In recent days, the United States experienced the longest government shutdown in its history, with direct repercussions on the economy and official statistics of the country. The shutdown, which recently ended, is expected to cause a drop of at least one percentage point in the Gross Domestic Product (GDP) in the fourth quarter of 2025.
Economic impacts and data delays
Due to the shutdown, crucial reports, such as the Bureau of Labor Statistics' (BLS) monthly employment report, were not released on schedule, creating uncertainty in the market. Furthermore, important inflation data for mid-October were delayed, hindering accurate short-term economic analysis.
Experts assess that the shutdown affected multiple essential public sectors, compromising not only economic indicators but also basic services for the population. The estimated damage to GDP highlights the impact that this type of political crisis can have on the post-pandemic economic recovery.
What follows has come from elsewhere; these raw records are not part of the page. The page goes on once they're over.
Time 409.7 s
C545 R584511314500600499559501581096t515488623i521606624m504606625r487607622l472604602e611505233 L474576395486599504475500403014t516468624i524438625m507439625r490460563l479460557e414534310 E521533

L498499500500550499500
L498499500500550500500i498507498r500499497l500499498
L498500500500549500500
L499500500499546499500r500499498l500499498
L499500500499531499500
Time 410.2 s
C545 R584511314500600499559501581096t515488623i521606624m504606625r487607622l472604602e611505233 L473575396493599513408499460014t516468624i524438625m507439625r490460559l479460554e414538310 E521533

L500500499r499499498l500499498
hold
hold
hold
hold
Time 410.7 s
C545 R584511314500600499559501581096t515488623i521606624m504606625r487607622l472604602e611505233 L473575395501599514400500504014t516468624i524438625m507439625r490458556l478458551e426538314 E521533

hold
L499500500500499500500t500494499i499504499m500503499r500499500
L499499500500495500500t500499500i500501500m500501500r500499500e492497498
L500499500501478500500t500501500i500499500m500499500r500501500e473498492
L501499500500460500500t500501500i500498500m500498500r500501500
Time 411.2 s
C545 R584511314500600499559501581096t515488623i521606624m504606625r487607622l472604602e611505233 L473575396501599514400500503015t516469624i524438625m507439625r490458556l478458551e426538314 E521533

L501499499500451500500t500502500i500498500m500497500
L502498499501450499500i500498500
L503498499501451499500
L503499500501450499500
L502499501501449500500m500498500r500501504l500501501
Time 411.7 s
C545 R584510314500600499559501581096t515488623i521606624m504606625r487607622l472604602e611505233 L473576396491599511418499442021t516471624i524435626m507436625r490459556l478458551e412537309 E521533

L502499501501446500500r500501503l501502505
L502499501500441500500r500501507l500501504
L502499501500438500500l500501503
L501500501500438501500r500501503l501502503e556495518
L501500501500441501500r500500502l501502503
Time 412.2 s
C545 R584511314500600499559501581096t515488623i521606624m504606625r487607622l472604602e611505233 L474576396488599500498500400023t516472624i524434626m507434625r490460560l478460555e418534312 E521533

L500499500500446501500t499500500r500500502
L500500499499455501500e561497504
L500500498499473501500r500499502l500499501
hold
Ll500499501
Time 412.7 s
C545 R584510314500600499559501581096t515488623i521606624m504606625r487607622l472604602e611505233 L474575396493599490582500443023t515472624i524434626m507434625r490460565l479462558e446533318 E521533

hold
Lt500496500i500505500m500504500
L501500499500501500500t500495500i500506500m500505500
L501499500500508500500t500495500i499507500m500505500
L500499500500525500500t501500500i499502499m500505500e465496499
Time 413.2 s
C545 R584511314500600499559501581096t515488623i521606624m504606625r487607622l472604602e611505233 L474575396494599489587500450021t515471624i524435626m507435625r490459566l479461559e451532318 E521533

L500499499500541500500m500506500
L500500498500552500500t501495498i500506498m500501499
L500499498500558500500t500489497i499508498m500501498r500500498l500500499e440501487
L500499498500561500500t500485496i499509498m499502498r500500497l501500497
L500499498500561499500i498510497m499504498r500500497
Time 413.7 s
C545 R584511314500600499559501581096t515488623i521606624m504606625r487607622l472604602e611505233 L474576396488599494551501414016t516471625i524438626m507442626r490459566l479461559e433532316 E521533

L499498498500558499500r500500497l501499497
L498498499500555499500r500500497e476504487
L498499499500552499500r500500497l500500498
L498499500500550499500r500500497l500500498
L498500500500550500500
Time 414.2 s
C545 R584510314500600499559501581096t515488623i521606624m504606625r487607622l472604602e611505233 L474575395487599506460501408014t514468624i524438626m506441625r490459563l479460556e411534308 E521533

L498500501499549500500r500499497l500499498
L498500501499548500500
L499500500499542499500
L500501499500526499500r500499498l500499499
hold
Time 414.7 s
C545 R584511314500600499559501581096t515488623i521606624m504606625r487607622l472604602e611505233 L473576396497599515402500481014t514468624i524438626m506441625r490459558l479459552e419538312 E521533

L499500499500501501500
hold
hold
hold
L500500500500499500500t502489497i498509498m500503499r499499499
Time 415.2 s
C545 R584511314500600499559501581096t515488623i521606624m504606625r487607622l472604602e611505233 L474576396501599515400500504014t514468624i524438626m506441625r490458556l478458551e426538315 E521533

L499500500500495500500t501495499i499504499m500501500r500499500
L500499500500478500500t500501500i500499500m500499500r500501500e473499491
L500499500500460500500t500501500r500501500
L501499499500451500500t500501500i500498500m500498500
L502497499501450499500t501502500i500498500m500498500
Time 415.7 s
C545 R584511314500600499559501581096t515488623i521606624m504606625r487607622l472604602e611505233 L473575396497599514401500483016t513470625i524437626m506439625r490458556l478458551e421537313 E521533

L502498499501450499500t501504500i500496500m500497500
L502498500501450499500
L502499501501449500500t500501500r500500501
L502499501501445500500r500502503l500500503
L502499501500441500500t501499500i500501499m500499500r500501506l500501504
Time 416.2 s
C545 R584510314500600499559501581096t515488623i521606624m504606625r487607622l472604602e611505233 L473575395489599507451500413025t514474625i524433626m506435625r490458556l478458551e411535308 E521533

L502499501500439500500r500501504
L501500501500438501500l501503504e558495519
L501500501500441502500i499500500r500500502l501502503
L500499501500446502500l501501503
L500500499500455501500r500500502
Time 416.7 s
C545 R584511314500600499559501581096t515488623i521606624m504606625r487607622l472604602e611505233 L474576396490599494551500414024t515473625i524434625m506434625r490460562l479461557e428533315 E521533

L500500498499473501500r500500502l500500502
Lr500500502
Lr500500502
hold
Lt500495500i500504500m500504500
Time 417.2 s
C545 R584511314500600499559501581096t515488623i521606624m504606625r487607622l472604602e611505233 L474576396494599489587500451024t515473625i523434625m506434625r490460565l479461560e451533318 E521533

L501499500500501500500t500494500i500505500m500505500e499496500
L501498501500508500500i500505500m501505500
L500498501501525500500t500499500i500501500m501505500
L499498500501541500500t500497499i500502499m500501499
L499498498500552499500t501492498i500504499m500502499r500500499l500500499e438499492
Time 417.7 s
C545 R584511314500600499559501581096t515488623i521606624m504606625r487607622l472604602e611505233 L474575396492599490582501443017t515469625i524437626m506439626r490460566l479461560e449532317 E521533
Political repercussions and future measures
This episode reinforces the political challenge faced in the US, with tensions between the government and Congress hindering the approval of budgets and public policies. Leaders are discussing alternatives to avoid further shutdowns, preserving economic and institutional stability for 2026.
This scenario reinforces the importance of effective political dialogue to protect market confidence and ensure the proper functioning of the state, essential elements for American international competitiveness.
International context and global repercussions
The U.S. economy is considered the largest in the world, and fluctuations like the one caused by this shutdown have effects on global production, trade, and investment chains. Partner countries closely monitor U.S. domestic decisions, given their weight in the global economic system.